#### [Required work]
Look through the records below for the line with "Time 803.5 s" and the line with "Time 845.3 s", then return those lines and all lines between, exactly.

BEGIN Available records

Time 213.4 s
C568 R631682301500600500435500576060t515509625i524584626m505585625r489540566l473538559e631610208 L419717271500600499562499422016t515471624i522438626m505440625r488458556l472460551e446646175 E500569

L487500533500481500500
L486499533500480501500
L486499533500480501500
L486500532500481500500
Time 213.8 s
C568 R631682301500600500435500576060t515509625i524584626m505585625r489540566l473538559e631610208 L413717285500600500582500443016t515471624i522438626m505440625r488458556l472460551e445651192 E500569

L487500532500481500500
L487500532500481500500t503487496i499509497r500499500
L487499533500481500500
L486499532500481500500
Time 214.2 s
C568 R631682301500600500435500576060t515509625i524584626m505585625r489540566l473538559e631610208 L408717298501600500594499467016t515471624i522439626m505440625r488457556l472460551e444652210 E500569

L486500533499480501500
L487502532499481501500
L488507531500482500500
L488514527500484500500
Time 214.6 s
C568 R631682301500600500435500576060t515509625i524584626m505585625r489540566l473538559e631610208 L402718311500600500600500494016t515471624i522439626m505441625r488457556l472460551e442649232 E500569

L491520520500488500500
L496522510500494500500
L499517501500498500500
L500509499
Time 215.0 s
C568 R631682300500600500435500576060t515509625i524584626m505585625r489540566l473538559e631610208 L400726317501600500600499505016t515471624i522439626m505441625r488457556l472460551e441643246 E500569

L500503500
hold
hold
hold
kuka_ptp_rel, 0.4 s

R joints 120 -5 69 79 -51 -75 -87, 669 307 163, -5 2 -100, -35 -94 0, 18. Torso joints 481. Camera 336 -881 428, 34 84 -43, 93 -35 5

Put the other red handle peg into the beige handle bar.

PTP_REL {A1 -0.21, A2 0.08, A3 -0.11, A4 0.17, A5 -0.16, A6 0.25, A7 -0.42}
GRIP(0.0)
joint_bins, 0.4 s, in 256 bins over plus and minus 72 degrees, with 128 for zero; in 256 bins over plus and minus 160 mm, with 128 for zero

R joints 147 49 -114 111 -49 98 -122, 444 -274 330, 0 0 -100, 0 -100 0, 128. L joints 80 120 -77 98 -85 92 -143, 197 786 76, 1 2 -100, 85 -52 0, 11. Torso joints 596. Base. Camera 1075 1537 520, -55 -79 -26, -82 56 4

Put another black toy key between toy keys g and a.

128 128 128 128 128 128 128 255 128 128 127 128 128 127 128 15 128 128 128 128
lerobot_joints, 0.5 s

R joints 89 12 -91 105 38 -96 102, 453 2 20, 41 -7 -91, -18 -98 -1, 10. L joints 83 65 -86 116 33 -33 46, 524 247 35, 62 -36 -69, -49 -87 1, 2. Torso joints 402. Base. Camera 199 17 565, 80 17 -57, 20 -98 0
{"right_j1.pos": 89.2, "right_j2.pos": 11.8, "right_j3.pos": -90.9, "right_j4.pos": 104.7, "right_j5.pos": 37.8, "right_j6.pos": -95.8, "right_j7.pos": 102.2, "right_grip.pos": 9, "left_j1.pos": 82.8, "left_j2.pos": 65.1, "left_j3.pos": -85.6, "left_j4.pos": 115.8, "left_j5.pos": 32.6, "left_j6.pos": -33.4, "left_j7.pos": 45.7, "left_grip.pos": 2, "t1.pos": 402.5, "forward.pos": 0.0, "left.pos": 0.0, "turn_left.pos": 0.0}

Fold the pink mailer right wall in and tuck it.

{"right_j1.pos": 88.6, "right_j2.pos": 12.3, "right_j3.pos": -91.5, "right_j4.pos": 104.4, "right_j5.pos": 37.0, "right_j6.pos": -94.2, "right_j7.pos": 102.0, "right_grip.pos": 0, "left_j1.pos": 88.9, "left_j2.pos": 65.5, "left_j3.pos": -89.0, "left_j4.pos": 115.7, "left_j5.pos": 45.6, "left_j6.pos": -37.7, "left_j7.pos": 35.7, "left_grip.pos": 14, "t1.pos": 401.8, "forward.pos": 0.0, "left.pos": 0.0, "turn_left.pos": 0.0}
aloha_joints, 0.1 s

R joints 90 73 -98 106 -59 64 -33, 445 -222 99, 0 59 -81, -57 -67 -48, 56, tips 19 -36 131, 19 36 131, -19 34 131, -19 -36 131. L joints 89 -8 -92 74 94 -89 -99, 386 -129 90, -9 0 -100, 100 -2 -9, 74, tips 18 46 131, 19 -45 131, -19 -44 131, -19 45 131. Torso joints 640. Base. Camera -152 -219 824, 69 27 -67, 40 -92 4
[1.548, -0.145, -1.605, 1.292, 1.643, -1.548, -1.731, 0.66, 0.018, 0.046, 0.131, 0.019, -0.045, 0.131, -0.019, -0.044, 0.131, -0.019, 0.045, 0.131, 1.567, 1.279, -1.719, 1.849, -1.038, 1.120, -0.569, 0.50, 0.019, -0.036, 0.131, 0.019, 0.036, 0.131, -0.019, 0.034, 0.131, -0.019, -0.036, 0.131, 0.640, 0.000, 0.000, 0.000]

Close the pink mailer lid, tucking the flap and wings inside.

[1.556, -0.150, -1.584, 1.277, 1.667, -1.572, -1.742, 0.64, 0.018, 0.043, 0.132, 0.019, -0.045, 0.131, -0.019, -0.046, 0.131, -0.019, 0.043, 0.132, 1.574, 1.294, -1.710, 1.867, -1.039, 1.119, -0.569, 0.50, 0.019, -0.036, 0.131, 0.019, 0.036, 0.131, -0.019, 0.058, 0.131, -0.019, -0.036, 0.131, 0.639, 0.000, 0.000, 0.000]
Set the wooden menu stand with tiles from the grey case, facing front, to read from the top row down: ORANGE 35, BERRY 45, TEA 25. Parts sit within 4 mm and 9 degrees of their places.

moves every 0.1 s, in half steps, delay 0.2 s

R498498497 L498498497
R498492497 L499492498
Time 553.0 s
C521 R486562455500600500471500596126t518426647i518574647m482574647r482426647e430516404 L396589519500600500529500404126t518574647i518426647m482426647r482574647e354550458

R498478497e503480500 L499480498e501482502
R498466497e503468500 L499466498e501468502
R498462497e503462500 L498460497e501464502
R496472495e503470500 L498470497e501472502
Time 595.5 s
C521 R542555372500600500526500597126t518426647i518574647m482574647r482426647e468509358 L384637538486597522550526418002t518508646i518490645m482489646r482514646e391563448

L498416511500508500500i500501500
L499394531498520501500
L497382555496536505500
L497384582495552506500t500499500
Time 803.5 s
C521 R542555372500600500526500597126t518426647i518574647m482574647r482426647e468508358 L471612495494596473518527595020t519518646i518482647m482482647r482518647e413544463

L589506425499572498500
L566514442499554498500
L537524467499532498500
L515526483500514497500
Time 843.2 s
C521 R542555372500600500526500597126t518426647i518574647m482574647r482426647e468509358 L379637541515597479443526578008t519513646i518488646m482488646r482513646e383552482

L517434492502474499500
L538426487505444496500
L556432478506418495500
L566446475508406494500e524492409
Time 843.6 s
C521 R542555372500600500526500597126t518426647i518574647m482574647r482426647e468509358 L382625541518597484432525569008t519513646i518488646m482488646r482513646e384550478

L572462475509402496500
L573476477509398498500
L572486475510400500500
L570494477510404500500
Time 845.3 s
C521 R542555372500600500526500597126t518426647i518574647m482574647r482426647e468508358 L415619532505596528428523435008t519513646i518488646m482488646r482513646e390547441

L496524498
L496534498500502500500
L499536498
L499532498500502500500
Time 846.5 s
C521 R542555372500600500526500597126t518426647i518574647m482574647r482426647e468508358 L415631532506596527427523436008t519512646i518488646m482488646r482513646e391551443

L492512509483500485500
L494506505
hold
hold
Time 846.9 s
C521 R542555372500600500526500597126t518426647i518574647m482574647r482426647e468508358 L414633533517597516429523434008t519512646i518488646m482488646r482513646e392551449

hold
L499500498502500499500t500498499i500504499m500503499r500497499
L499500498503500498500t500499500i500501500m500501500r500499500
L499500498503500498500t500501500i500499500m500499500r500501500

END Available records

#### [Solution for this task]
Time 803.5 s
C521 R542555372500600500526500597126t518426647i518574647m482574647r482426647e468508358 L471612495494596473518527595020t519518646i518482647m482482647r482518647e413544463

L589506425499572498500
L566514442499554498500
L537524467499532498500
L515526483500514497500
Time 843.2 s
C521 R542555372500600500526500597126t518426647i518574647m482574647r482426647e468509358 L379637541515597479443526578008t519513646i518488646m482488646r482513646e383552482

L517434492502474499500
L538426487505444496500
L556432478506418495500
L566446475508406494500e524492409
Time 843.6 s
C521 R542555372500600500526500597126t518426647i518574647m482574647r482426647e468509358 L382625541518597484432525569008t519513646i518488646m482488646r482513646e384550478

L572462475509402496500
L573476477509398498500
L572486475510400500500
L570494477510404500500
Time 845.3 s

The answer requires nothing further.